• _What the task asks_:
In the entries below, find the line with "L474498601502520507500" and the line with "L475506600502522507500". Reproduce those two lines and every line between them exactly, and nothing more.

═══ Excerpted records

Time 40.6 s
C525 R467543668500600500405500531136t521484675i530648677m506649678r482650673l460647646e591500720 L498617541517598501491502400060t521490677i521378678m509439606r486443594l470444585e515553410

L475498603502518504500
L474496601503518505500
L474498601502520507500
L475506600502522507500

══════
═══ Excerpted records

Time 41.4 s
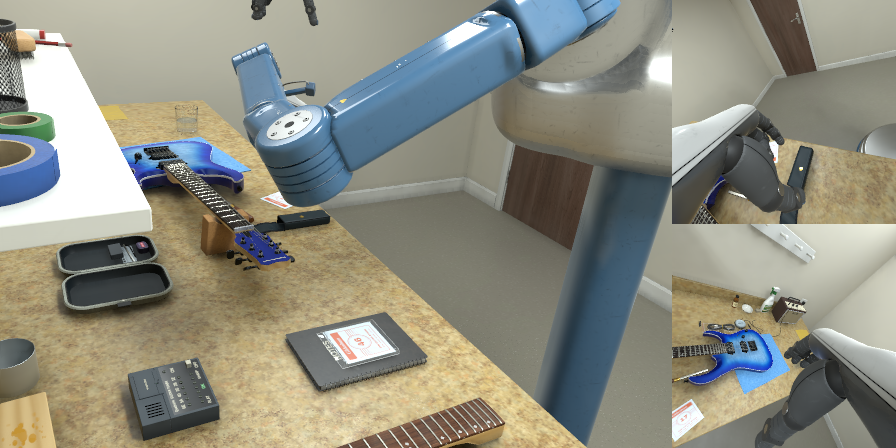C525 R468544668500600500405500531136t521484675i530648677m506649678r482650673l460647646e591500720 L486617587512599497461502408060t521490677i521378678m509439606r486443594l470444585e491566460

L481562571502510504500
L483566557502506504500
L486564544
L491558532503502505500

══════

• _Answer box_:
L474498601502520507500
L475506600502522507500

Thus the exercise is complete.